Твою ж мать, я взрослый мужик, да и ей явно не шестнадцать. Какого черта мы играем в эти игры? К дьяволу все это. Но сдержался, не посмотрел. А самого то в пот швыряло, то в холод. Все разошлись, а я как осатаневший доски пилю и складываю. Пилю и складываю. Потом в душ пошел, мокрую от пота робу содрал и под горячие струи воды встал. Бред какой-то. Тело намыливаю, а перед глазами ее пальцы и мои рядом, и мне... мужику, который перетрахал все, что движется, мне хочется просто свои пальцы с ее сплести. И от этого желания член колом стоит. Услышал тихий вздох и резко обернулся, чтобы хрипло выдохнуть самому. Стоит сзади, прислонилась к косяку двери. Вся в красном. Вечернее платье, и правда, как на концерт собралась. С обнаженными плечами и разрезом вдоль стройной ноги.

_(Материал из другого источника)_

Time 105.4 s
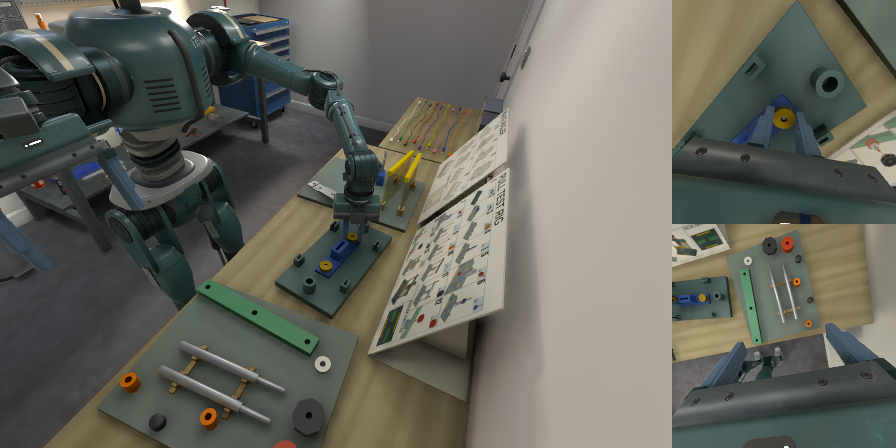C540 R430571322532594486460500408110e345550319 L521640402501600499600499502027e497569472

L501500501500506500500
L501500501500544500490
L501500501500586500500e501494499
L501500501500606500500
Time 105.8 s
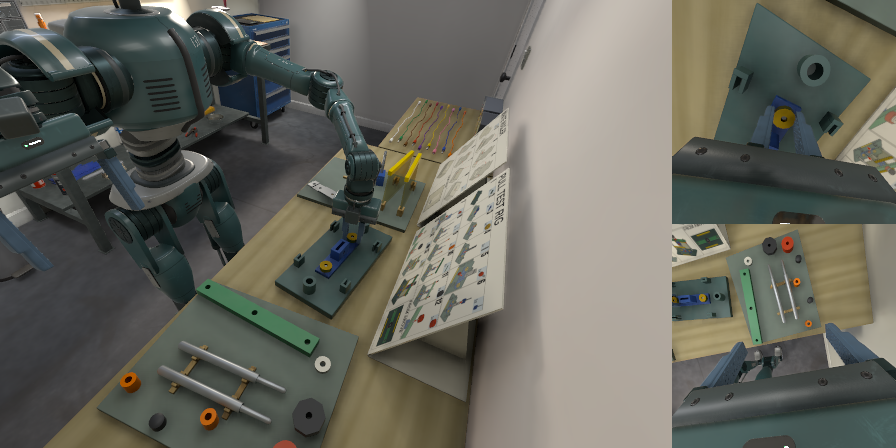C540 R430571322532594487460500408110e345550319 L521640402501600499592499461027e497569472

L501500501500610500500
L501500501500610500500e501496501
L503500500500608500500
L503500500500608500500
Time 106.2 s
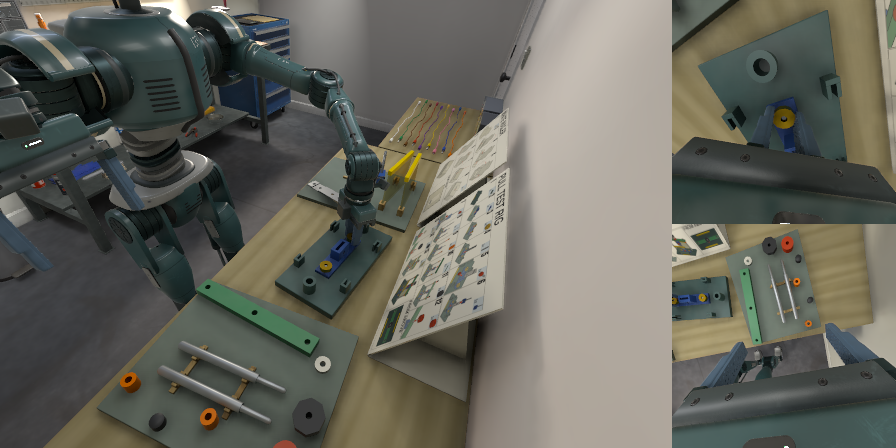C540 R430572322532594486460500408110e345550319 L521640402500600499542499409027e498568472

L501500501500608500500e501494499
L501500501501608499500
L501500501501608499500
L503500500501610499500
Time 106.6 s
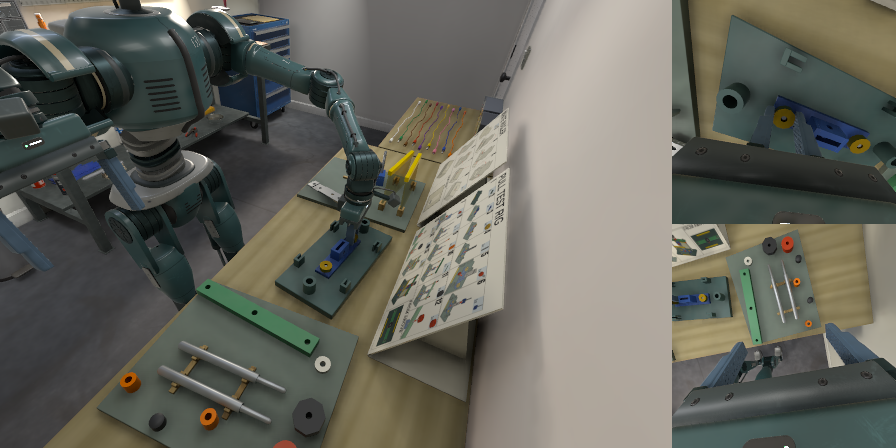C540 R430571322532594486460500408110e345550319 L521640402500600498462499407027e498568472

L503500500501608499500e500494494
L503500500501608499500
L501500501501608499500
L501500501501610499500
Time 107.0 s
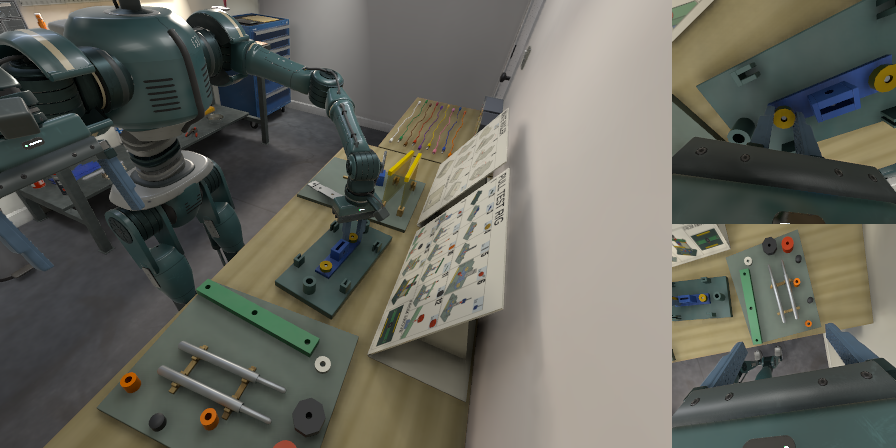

Волосы собраны в высокую прическу. Глаза огромные блестят и дышит часто-часто. Веки тяжелые прикрывает, рассматривая меня, и у меня встает от этого взгляда и трясти всего начинает. Стою под водой, глотая горячие капли, и на нее смотрю, а она на меня. И в глазах ее интерес и голод, ресницы дрожат, а я физически ощущаю ее волнение. Ну что принцесса, готова досмотреть до конца? Сделал шаг к ней, она хотела сорваться с места, но я не дал, вцепился в ее руку чуть выше локтя, брызгая водой на платье.

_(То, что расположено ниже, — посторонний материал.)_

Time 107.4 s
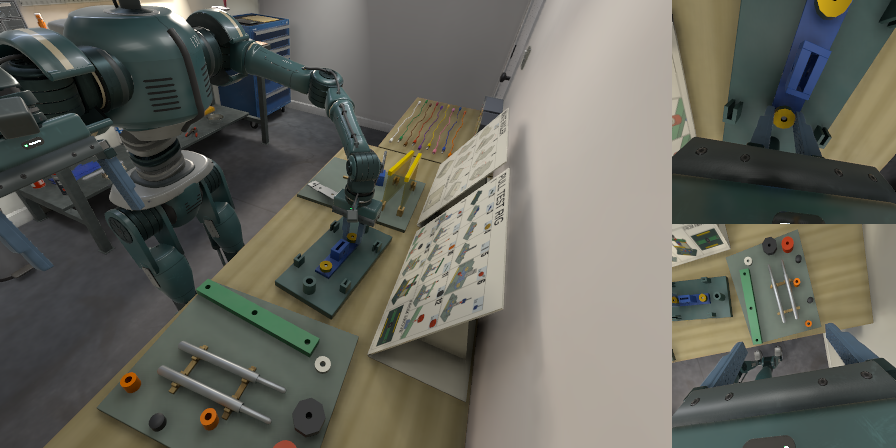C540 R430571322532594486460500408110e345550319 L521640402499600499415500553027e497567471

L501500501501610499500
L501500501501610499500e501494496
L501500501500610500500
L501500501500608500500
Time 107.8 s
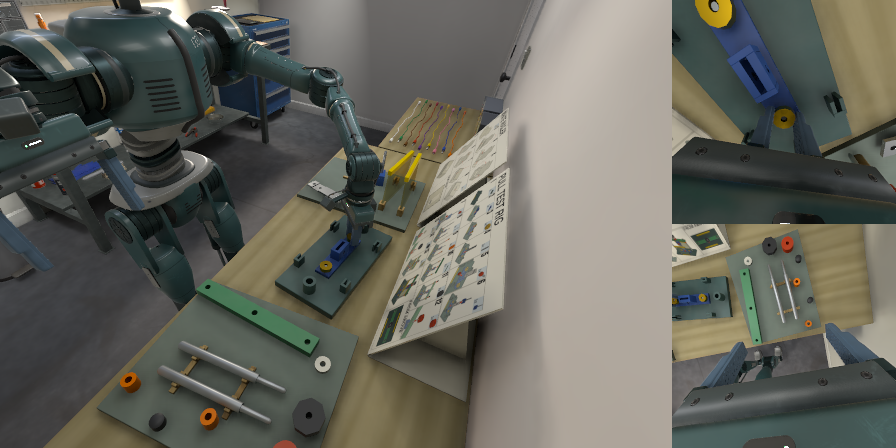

Запрокинул голову, чувствуя, как капли стекают в мой приоткрытый рот, бегут по груди, по ногам, бьют по воспаленной головке члена. Под взглядом ее широко распахнутых кристально чистых голубых глаз цвета самого светлого весеннего неба, я сжал член у основания и повел ладонью вверх-вниз. Снова тихо выдохнула. А мой живот напрягся, рука задвигалась все быстрее, я приближался к оргазму, хрипло застонал, когда наслаждение накрыло с головой. Острое и невыносимое. Я кончал на подол ее дорогого кружевного платья, не отрывая остекленевшего взгляда от ее лица. Когда вздрогнул последний раз, пальцы разжались, и она попятилась назад, прижимая обе руки к груди, а потом развернулась на пятках и убежала.
Беги. Давай. Прячься в своей клетке. Папочка не разрешает общаться с обслугой, смотри не испачкайся. Глаза вымой с мылом.
Теперь не выходила она. Несколько дней подряд, изводя меня жесточайшей ломкой. Я не мог работать. Я смотрел на эти проклятые окна и стискивал руки в кулаки. Ну где ты? Испугалась? Побрезговала? Я идиот конченый... спугнул. Да что с тобой не так, принцесса?
Но ближе к вечеру увидел ее вместе с отцом. Они куда-то уезжали. Она вышла во двор в красивом шерстяном костюме. Изысканная, утонченная и как всегда невесомая. Очень тонкая и хрупкая, особенно рядом с самим Потемкиным, довольно высоким мужчиной с длинноватыми седыми волосами, зачесанными назад. Подул ветер, и та самая пожилая женщина, которая едва не сбила меня с ног в первый день, выбежала следом за Лизой, вынесла накидку. А сама госпожа не смогла сбегать, устала бы. И восхищение вперемешку с яростью захлестывает.